Reflexión dominical para el 7 de Octubre de 2012. El matrimonio nunca puede ser un juego porque de él depende la felicidad no de una sola persona, sino del cónyuge y de los hijos.
Para la Iglesia el matrimonio es algo tan importante que quiere que sus hijos, en el santo matrimonio, “siguiendo su propio camino, mediante la fidelidad en el amor, deben sostenerse mutuamente en la gracia a lo largo de toda la vida e inculcar la doctrina cristiana y las virtudes evangélicas a los hijos, amorosamente recibidos de Dios.
De esta manera ofrecen a todos el ejemplo de un incansable y generoso amor, contribuyen al establecimiento de la fraternidad en la caridad y se constituyen en testigos y colaboradores de la fecundidad de la madre Iglesia, como símbolo y participación de aquel amor con que Cristo amó a su esposa la Iglesia y se entregó a sí mismo por ella”.
Esta cita de la constitución dogmática del Vaticano II, Lumen gentium, es un poco larga pero les invito a meditarla. Si lo hacen encontrarán lo que constituye una gran riqueza de la Iglesia. Algo que el mundo no puede entender.

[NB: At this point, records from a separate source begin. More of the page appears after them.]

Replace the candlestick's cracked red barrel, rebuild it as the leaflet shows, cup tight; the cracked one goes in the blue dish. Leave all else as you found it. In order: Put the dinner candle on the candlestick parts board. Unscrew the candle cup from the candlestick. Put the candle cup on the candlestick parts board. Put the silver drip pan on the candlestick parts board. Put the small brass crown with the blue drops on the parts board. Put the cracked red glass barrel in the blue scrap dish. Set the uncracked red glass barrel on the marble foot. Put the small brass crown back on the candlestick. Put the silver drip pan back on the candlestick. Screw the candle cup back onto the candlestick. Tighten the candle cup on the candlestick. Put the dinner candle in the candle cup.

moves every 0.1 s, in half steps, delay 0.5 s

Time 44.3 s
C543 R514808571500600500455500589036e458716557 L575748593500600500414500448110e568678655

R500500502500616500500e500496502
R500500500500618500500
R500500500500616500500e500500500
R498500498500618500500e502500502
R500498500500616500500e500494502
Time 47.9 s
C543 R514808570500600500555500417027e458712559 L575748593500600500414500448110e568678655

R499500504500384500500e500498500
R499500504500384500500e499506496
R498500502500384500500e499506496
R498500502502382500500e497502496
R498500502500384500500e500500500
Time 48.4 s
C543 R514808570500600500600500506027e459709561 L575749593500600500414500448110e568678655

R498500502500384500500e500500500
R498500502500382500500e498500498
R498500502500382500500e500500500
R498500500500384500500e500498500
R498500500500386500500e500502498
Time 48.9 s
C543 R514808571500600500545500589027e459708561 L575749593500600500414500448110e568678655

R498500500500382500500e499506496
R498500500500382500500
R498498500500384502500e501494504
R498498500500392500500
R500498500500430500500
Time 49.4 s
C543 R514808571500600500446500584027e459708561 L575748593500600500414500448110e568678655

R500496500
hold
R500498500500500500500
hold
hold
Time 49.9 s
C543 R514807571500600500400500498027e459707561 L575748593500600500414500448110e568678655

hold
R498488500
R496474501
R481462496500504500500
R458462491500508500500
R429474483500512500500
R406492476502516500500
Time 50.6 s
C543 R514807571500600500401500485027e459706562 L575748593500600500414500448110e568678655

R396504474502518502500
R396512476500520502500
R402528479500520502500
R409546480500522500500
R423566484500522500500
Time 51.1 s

Veamos ahora cómo empezó todo, tal como nos lo cuenta el capítulo segundo del Génesis.
El párrafo está lleno de poesía y nos presenta una gran procesión de animales que Dios hace pasar por delante de Adán.
Adán “les pone nombre”, que significa que él es el dueño de todos.
Pero no quedó contento porque “no encontraba ninguno como él, que le ayudase”.
Entonces, la Biblia nos describe a Dios como médico cariñoso, haciendo la primera operación de la historia humana, y le presenta a la mujer, igual al hombre, porque la creó simbólicamente de junto al corazón.
Adán queda feliz: “ésta sí que es hueso de mis huesos y carne de mi carne”.
La conclusión la saca la misma Escritura: “por eso abandonará el hombre a su padre y a su madre, se unirá a su mujer y serán los dos una sola carne”.
Este es el matrimonio natural, tal como salió de las manos del Creador:
Un hombre y una mujer que perpetuarán la especie humana en la felicidad e intimidad del amor fecundo “de una sola carne”.
En el salmo responsorial se nos presenta la felicidad de un hogar que pide las bendiciones de Dios:
“Que el Señor nos bendiga todos los días de nuestra vida”.
Hablando del hombre: “dichoso el que teme al Señor y sigue sus caminos. Comerás del fruto de tu trabajo, serás dichoso, te irá bien”.
Y hablando de la mujer: “tu mujer como parra fecunda, en medio de tu casa”.
Y de los hijos, que serán “como renuevos de olivo en torno a tu mesa”.
Y la felicidad estará en gozar de los nietos: “que veas a los hijos de tus hijos”.
Jesús nos habla del matrimonio tal como lo hizo Dios en el comienzo de la creación, repitiendo las palabras del Génesis y confirmando la estabilidad y fidelidad con estas palabras:
“Lo que Dios ha unido, que no lo separe el hombre”.
El Evangelio termina con una imagen dulce del Señor bendiciendo a los niños, que son el fruto del matrimonio entre un hombre y una mujer.
Sabemos que luego Jesús elevó el matrimonio a sacramento para santificar lo más bello y profundo del amor humano.
Es decir, un sacramento que debe basarse en el amor profundo, como nos recuerda Juan en el versículo aleluyático:
“Si nos amamos unos a otros, Dios permanece en nosotros y su amor ha llegado en nosotros a su plenitud”.